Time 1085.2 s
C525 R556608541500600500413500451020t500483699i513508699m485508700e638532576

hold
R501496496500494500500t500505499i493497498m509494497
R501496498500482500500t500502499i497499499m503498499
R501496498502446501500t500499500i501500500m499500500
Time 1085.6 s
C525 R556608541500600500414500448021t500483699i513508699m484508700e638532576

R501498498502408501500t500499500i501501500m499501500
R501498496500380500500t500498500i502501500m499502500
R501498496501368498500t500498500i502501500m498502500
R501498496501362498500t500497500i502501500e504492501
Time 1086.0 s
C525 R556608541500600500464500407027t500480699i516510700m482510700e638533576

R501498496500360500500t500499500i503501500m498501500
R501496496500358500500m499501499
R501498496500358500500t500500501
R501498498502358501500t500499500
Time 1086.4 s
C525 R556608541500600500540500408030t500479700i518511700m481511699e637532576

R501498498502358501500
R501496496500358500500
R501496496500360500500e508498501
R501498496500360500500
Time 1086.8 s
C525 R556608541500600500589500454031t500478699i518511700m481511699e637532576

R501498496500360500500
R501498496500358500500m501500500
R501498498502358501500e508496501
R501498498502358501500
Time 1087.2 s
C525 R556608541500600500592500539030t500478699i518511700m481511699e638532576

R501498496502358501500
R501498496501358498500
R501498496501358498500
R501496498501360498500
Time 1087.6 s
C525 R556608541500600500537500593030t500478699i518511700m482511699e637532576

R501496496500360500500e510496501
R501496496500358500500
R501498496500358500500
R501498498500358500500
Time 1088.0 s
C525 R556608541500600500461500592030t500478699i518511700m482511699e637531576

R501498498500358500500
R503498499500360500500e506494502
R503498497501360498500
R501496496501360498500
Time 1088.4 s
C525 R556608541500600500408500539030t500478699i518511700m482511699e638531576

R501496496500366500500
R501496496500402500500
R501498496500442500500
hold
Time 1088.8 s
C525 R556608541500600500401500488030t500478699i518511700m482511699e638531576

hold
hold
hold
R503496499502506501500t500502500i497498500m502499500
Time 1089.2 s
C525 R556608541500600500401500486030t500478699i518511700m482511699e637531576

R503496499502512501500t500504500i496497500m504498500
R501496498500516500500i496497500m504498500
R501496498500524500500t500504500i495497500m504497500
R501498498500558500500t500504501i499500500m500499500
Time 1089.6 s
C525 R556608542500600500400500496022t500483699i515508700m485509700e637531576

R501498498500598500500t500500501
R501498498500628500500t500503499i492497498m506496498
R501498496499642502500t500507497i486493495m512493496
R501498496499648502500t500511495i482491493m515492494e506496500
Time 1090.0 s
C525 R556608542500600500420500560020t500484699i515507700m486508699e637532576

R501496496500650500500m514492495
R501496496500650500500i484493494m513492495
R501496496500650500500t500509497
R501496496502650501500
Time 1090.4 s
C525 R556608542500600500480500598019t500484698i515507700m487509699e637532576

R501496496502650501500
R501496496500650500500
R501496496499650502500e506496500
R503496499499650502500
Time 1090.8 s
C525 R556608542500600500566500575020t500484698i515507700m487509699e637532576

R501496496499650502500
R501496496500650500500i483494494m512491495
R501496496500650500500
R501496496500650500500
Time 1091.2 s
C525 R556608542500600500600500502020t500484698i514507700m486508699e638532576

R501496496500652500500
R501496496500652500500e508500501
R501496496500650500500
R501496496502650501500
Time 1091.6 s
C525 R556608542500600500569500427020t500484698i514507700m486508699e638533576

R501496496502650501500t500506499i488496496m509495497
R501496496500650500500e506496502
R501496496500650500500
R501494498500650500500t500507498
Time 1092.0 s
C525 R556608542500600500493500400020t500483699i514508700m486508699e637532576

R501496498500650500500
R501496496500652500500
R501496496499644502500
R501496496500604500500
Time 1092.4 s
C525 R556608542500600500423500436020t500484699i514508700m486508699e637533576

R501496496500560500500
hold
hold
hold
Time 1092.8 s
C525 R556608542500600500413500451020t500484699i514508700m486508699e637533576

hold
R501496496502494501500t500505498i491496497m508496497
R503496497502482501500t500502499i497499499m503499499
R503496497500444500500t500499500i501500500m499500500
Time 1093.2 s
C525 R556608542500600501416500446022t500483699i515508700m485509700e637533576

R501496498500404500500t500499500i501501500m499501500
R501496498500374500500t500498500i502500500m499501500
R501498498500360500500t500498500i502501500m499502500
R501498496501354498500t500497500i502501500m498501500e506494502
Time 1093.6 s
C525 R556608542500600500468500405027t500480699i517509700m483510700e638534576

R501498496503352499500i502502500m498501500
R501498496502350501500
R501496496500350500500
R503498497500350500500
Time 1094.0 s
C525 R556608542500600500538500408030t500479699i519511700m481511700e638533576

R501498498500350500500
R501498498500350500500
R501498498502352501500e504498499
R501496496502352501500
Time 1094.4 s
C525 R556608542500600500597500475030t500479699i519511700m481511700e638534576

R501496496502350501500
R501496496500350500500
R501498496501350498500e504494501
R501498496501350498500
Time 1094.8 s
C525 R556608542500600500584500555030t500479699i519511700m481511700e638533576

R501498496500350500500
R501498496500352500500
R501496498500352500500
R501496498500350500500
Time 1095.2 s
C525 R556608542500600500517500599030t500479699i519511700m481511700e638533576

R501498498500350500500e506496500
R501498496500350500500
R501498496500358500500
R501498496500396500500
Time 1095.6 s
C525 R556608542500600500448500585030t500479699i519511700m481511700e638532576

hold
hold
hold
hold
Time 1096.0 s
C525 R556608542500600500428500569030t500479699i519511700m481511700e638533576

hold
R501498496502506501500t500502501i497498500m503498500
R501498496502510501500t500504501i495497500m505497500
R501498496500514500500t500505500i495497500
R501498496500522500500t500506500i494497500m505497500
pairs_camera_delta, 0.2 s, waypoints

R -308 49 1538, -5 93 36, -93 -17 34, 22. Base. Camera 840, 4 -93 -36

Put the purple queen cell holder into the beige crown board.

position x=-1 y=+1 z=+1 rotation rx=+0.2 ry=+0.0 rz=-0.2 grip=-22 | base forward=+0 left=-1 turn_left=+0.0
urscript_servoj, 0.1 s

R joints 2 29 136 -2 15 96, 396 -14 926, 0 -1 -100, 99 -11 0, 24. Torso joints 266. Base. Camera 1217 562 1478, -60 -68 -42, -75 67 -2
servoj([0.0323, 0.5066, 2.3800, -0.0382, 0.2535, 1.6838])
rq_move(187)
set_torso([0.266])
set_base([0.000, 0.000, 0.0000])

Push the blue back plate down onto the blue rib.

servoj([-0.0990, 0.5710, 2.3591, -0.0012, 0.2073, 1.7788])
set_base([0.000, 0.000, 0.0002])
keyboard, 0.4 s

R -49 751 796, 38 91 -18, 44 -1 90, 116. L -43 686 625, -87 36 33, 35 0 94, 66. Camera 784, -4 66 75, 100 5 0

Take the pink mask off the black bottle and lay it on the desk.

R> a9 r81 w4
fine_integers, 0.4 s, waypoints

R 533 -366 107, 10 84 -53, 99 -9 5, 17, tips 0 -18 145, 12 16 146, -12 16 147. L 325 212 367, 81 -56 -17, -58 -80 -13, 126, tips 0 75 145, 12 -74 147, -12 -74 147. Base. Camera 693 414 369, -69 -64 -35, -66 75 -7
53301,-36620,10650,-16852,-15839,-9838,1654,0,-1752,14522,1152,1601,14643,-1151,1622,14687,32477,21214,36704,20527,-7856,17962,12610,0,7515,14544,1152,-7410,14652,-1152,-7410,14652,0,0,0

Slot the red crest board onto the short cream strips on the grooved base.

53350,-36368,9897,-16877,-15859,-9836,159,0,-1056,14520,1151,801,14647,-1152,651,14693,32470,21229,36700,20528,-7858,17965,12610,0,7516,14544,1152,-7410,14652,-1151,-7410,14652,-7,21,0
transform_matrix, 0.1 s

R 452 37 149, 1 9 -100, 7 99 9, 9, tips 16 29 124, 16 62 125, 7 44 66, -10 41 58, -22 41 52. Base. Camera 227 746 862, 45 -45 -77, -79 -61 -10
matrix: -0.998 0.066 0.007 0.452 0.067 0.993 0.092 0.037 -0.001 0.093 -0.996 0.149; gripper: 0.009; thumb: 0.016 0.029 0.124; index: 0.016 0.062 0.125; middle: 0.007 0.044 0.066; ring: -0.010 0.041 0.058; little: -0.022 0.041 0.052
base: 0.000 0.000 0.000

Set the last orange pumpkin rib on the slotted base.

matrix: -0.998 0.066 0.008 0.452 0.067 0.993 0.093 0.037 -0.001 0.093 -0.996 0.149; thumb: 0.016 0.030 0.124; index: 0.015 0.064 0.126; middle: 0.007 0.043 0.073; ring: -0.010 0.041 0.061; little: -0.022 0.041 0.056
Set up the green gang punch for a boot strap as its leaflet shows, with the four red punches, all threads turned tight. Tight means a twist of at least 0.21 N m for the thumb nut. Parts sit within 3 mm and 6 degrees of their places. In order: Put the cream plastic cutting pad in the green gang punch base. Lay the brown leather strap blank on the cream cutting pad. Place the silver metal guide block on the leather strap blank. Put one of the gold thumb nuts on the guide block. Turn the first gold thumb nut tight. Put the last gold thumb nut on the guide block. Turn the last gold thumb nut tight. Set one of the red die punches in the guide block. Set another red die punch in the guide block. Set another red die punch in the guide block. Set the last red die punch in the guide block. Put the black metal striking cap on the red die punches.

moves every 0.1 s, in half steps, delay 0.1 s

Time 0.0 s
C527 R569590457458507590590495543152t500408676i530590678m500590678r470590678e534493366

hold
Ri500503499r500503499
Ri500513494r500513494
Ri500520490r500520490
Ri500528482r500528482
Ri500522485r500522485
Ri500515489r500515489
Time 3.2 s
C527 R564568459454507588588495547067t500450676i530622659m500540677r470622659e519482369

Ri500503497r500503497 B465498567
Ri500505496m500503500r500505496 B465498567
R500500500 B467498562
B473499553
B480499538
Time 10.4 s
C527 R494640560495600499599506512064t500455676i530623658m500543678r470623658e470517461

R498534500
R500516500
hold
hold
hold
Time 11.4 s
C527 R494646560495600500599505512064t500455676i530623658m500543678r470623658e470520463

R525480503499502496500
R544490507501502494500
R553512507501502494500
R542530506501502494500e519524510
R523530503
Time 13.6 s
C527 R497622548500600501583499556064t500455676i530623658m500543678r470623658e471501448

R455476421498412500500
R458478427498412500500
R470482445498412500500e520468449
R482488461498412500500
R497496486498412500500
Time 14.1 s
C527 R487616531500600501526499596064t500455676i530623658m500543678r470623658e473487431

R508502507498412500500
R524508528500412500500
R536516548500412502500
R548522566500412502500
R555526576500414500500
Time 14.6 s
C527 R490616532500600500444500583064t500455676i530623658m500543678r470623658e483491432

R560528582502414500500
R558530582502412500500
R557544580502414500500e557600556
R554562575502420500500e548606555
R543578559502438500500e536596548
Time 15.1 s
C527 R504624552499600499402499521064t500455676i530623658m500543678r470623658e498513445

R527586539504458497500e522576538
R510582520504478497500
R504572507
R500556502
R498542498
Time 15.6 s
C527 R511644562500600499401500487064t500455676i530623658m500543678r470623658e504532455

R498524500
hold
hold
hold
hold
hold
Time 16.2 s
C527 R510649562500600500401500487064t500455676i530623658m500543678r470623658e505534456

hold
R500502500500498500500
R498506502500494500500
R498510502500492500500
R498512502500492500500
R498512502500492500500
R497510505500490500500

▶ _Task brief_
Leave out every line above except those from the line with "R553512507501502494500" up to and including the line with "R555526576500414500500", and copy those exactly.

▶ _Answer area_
R553512507501502494500
R542530506501502494500e519524510
R523530503
Time 13.6 s
C527 R497622548500600501583499556064t500455676i530623658m500543678r470623658e471501448

R455476421498412500500
R458478427498412500500
R470482445498412500500e520468449
R482488461498412500500
R497496486498412500500
Time 14.1 s
C527 R487616531500600501526499596064t500455676i530623658m500543678r470623658e473487431

R508502507498412500500
R524508528500412500500
R536516548500412502500
R548522566500412502500
R555526576500414500500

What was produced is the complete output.